Jumu'ah Masjid (Jooma Masgid) Mosque, Kerk Street Mosque (Second)
'Jooma Masgid Mosque, the foundation stone was laid on 15 May 1918 by Syed Jammool Hoosain Mashade, an important religious man who happened to be visiting Johannesburg at the time. ... The remarkable feature of the building is the four identical minarets at each corner. They are three-storeyed with balconies around the upper two and delicate detailing. The minarets are scaled down to about one quarter of full size ..., they serve their purpose most successfully, in symbolically imparting a strong and traditionally Islamic character to the whole building.' (Martin & Cooke, 1984) See The Oldest Mosque in Johannesburg.

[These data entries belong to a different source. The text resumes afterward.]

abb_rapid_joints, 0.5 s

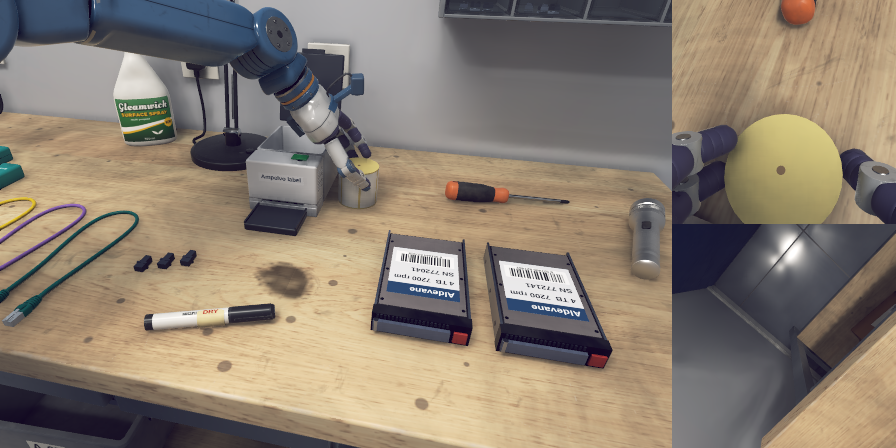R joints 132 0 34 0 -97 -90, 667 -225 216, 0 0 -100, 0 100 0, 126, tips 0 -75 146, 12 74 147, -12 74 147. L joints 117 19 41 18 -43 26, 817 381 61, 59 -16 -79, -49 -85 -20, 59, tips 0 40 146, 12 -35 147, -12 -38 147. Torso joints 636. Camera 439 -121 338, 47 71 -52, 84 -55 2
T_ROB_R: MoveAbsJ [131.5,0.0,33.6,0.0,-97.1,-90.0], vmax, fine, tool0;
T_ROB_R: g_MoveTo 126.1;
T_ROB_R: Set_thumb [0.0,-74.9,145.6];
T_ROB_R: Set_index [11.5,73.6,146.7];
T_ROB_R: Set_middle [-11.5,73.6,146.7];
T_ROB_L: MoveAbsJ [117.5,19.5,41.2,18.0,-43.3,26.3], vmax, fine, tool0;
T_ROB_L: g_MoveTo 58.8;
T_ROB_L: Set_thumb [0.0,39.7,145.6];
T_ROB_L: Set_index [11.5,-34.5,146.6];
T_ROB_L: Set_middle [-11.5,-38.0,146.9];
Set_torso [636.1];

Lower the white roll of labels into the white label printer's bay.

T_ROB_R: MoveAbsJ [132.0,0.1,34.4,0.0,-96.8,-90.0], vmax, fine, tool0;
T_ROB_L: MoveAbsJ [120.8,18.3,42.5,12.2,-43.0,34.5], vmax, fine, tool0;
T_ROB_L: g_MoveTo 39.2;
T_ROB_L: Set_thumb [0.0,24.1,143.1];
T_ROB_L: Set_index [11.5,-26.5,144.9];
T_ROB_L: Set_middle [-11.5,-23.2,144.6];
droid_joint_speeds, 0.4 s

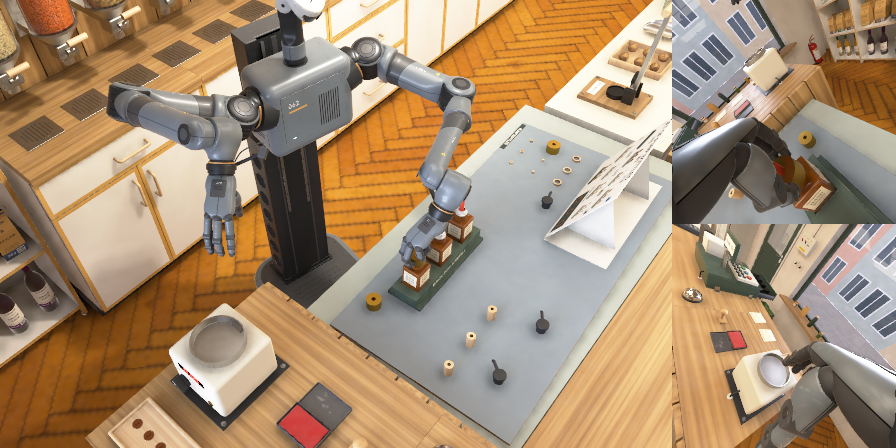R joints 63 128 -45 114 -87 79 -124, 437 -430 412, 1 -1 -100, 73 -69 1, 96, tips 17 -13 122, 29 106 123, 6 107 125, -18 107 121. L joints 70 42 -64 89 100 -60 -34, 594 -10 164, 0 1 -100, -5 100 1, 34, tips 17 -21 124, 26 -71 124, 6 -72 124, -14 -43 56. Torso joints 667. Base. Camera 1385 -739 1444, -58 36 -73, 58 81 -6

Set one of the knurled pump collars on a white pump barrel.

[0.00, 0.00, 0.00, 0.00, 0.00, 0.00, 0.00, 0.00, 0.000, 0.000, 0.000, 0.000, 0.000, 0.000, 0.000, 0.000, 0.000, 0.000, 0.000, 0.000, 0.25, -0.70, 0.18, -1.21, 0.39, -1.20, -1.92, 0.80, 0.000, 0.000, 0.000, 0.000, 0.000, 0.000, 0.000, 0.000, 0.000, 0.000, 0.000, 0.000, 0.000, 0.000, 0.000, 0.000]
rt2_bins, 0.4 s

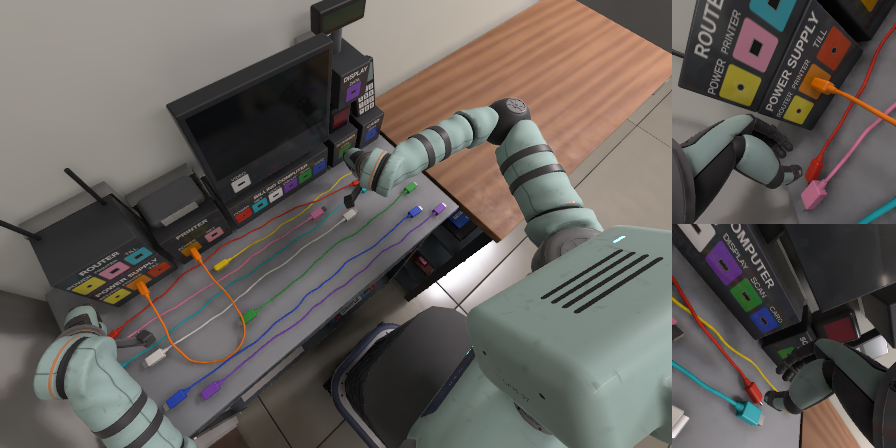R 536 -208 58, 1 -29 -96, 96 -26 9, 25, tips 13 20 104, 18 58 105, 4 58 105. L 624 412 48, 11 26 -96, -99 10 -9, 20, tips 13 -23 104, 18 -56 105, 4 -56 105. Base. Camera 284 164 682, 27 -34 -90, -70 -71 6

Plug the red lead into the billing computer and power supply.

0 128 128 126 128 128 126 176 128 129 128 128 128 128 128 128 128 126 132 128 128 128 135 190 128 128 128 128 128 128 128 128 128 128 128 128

The Juma could accommodate 240 worshippers. It was located slightly behind the street boundary, the discrepancy between city grid and qiblah being resolved through the device of a high street wall comprising a series of three paired blind arches and a seventh which gave access to a side passage at the western corner. The walls were constructed on a stone plinth and plastered in broad bands with arched windows in bays between projecting pilasters. These are terminated above the open parapet balustrade in ball finials and the roof was thus virtually obscured, especially since the planned onion dome was never constructed. A portico with three arches across the width of the building and one to each side was attached to the high wall. These arches were scalloped and moulded and the roofline yet again constructed of prefabricated concrete elements. The distinctive feature was the deep projecting niche and identical miniature minarets at the corners of the main building. While rightly being considered a local variant of the typical and uniquely Indian precedent they were far too small to serve any practical function.The washing facilities were separate, the entire complex painted white. The interior, too, was of white plastered walls with projecting pilasters with capitals of Ionic derivation. Between were windows in plastered surrounds. Two bands decorated the interior — one a frieze in high relief which served as a cornice, the other a plain plaster band at the height of the rise of the arches over windows and doors and outlining them. The mihrab was within a richly modelled frame and embellished at the crown with a trio of urns with star and crescent motifs, repeated in the stained glass of the windows. Attention focused on the central niche placed between two windows. The building was exceptional in that the Sadr was shorter than the flanking walls and possibly not parallel to the back wall — a consequence of an unsuitable site form and corrected qiblah. (Le Roux, 1998,110-111).